Antony Samson
Tram 15
I.
Terwijl ik de tijd dood
zijn haar vingers hem te snel af.
Lange nagels kleuren bloed en zwart
naargelang de lichtinval.
Slaafs volgen duimen gedachten
die staan te drummen in volzinnen
om in letters en woordsuggesties
te verschijnen op haar scherm.
De tram kreunt onder het gewicht
van alle vermoedens aan boord:
wat zet haar taal in gang?
We duiken ondergronds.
Haar lippen keren inwaarts,
haar hand gaat naar haar mond.
***
II.
Deze man is een stoel voor zijn rugzak.
De rug gebogen, zijn blik bevroren.
Heeft iemand hier vuur voor zijn ogen?
Op mij moet hij niet rekenen.
Zijn knieën kleven samen. Niemand wil
in stukken vallen op een tram
waar de ruimte ontbreekt
voor drama. In zijn mondhoek hangt
de bui die vanochtend werd voorspeld.
De rugzak staat bekend
voor levenslange garantie.
Die hem dragen moet staat op
kraken als het likje ijs op een plas.
Het meisje naast hem tekent
met haar vinger op het vensterglas.
Haar adem is haar palet,
zijn zucht blijft onbenut.
***
Filmscène
Het rolgordijn hangt halverwege als zware oogleden.

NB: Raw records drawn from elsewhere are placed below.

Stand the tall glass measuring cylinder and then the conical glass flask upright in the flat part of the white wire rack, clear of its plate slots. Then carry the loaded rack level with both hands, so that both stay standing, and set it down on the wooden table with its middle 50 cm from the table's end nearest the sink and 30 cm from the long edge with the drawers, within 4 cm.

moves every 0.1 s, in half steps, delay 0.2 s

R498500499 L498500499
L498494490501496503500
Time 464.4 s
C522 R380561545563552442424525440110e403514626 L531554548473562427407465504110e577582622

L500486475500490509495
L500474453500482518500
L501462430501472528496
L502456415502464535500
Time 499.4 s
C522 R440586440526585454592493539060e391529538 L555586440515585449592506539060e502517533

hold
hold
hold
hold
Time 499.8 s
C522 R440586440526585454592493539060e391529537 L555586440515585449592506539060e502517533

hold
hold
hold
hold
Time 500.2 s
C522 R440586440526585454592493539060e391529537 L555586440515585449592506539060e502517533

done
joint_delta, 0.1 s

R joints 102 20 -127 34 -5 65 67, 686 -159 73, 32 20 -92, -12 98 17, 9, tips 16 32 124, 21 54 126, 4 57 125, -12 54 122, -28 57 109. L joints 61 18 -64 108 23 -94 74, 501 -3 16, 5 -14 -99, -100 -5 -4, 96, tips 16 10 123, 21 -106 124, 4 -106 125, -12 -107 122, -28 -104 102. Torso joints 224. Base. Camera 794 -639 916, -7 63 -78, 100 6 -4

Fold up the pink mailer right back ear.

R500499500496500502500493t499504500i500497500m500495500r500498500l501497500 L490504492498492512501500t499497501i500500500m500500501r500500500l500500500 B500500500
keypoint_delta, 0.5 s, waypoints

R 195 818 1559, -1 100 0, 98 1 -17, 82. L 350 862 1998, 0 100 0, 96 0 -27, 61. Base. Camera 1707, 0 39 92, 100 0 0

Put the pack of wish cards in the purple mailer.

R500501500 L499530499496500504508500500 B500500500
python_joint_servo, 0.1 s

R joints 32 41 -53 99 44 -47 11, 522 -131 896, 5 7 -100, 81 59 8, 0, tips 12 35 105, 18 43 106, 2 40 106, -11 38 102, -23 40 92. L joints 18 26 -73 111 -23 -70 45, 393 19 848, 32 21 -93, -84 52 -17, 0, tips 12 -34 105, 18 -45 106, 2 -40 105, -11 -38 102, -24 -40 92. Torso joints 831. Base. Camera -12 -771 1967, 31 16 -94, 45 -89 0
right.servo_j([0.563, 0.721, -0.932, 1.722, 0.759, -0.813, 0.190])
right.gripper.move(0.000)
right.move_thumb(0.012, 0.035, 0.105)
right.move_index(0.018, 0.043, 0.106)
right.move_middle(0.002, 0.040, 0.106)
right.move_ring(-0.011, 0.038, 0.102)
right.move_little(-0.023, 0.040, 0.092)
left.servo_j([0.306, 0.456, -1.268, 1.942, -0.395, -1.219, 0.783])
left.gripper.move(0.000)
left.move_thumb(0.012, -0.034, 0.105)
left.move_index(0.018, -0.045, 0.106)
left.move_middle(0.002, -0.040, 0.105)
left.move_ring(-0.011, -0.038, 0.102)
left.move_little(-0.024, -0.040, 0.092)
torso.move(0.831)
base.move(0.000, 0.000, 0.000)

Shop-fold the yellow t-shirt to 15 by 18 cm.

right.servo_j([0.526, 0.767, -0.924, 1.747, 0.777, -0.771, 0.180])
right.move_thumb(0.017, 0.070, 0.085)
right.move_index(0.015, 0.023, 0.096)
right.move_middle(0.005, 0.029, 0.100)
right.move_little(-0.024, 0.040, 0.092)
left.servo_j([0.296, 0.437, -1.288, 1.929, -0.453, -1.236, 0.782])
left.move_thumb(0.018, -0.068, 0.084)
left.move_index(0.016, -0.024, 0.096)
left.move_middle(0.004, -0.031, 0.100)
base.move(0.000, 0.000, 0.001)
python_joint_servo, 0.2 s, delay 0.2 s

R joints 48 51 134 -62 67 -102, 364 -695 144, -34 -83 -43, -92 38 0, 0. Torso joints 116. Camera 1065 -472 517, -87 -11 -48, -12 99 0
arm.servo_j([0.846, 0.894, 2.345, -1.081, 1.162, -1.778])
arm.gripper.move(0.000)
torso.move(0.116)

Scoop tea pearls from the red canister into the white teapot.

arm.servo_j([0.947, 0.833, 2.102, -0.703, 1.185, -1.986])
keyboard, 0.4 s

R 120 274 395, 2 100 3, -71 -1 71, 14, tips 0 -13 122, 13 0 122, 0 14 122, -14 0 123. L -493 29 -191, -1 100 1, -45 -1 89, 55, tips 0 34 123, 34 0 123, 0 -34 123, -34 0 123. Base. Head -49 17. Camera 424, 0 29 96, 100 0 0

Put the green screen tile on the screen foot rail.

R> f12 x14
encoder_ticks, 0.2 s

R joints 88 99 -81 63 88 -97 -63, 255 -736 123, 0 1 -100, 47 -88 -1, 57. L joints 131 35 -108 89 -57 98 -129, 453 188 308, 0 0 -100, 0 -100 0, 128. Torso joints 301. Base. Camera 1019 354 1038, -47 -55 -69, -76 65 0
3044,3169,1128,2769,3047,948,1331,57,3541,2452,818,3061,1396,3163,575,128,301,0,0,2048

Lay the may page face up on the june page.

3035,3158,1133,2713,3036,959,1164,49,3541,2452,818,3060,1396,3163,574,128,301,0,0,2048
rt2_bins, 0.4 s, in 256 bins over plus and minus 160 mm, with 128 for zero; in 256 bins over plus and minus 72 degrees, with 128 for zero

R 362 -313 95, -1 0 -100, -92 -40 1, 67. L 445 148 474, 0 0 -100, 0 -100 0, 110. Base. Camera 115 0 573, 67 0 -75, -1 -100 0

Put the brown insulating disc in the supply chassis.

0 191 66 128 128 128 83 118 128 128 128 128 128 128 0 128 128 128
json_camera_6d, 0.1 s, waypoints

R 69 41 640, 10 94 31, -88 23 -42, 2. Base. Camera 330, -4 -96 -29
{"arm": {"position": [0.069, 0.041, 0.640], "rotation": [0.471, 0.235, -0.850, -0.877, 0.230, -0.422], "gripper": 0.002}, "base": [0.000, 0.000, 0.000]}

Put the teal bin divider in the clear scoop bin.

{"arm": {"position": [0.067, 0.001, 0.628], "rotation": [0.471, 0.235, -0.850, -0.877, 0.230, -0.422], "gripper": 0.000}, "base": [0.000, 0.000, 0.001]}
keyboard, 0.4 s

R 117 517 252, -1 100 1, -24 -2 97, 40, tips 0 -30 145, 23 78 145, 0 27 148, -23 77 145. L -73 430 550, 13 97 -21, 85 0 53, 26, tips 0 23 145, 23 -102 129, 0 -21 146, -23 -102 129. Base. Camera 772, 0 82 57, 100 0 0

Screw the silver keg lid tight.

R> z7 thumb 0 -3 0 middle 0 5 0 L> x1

Achter het glasraam lachen jullie in kleermakerszit
op de mat die ons doen en laten al jaren verzamelt.
Dobbelogen rollen in een speldoos, kamerplanten kijken mee
over jullie schouders. In de auto met een hand om het stuur
geklemd, draai ik de volumeknop open voor meer drama.
Violen en gitaren zwellen aan met kindergebaren,
ze orkestreren de climax van een schemerlichtscène.